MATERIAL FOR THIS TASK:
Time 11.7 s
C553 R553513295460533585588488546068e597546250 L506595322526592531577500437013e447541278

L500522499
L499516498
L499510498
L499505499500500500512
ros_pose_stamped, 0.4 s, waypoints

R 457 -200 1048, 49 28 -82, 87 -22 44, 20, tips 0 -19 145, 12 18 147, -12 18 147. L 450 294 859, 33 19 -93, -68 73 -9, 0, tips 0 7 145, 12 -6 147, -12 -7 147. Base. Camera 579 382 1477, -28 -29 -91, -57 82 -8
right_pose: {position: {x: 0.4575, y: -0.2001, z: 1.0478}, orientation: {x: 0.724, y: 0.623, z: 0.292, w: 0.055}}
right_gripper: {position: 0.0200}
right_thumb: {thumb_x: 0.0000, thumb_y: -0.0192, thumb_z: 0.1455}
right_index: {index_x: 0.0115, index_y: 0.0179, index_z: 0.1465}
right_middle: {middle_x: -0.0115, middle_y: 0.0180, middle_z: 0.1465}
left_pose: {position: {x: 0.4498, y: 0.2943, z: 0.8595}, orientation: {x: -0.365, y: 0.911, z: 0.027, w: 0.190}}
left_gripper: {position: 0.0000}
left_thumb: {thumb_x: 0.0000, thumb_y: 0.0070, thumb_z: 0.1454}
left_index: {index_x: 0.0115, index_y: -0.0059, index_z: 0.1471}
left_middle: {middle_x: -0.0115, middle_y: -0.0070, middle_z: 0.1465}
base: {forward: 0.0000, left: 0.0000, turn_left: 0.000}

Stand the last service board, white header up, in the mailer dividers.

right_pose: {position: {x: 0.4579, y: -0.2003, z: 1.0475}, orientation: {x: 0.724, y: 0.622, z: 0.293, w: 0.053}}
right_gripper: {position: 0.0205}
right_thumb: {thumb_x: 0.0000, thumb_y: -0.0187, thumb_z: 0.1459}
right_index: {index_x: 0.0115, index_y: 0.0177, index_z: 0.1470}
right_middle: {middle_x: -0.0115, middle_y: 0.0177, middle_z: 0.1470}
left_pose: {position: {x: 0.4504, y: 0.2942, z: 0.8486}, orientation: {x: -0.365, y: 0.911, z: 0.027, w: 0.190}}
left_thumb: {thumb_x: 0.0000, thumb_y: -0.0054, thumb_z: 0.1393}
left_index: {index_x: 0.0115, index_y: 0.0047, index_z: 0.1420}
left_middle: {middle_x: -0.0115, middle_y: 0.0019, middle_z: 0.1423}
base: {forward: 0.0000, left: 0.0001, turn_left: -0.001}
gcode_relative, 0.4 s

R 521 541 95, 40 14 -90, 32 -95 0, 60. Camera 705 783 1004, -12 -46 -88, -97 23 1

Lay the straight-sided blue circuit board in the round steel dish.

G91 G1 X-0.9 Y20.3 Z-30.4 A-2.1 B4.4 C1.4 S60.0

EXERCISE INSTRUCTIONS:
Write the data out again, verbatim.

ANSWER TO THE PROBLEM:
Time 11.7 s
C553 R553513295460533585588488546068e597546250 L506595322526592531577500437013e447541278

L500522499
L499516498
L499510498
L499505499500500500512
ros_pose_stamped, 0.4 s, waypoints

R 457 -200 1048, 49 28 -82, 87 -22 44, 20, tips 0 -19 145, 12 18 147, -12 18 147. L 450 294 859, 33 19 -93, -68 73 -9, 0, tips 0 7 145, 12 -6 147, -12 -7 147. Base. Camera 579 382 1477, -28 -29 -91, -57 82 -8
right_pose: {position: {x: 0.4575, y: -0.2001, z: 1.0478}, orientation: {x: 0.724, y: 0.623, z: 0.292, w: 0.055}}
right_gripper: {position: 0.0200}
right_thumb: {thumb_x: 0.0000, thumb_y: -0.0192, thumb_z: 0.1455}
right_index: {index_x: 0.0115, index_y: 0.0179, index_z: 0.1465}
right_middle: {middle_x: -0.0115, middle_y: 0.0180, middle_z: 0.1465}
left_pose: {position: {x: 0.4498, y: 0.2943, z: 0.8595}, orientation: {x: -0.365, y: 0.911, z: 0.027, w: 0.190}}
left_gripper: {position: 0.0000}
left_thumb: {thumb_x: 0.0000, thumb_y: 0.0070, thumb_z: 0.1454}
left_index: {index_x: 0.0115, index_y: -0.0059, index_z: 0.1471}
left_middle: {middle_x: -0.0115, middle_y: -0.0070, middle_z: 0.1465}
base: {forward: 0.0000, left: 0.0000, turn_left: 0.000}

Stand the last service board, white header up, in the mailer dividers.

right_pose: {position: {x: 0.4579, y: -0.2003, z: 1.0475}, orientation: {x: 0.724, y: 0.622, z: 0.293, w: 0.053}}
right_gripper: {position: 0.0205}
right_thumb: {thumb_x: 0.0000, thumb_y: -0.0187, thumb_z: 0.1459}
right_index: {index_x: 0.0115, index_y: 0.0177, index_z: 0.1470}
right_middle: {middle_x: -0.0115, middle_y: 0.0177, middle_z: 0.1470}
left_pose: {position: {x: 0.4504, y: 0.2942, z: 0.8486}, orientation: {x: -0.365, y: 0.911, z: 0.027, w: 0.190}}
left_thumb: {thumb_x: 0.0000, thumb_y: -0.0054, thumb_z: 0.1393}
left_index: {index_x: 0.0115, index_y: 0.0047, index_z: 0.1420}
left_middle: {middle_x: -0.0115, middle_y: 0.0019, middle_z: 0.1423}
base: {forward: 0.0000, left: 0.0001, turn_left: -0.001}
gcode_relative, 0.4 s

R 521 541 95, 40 14 -90, 32 -95 0, 60. Camera 705 783 1004, -12 -46 -88, -97 23 1

Lay the straight-sided blue circuit board in the round steel dish.

G91 G1 X-0.9 Y20.3 Z-30.4 A-2.1 B4.4 C1.4 S60.0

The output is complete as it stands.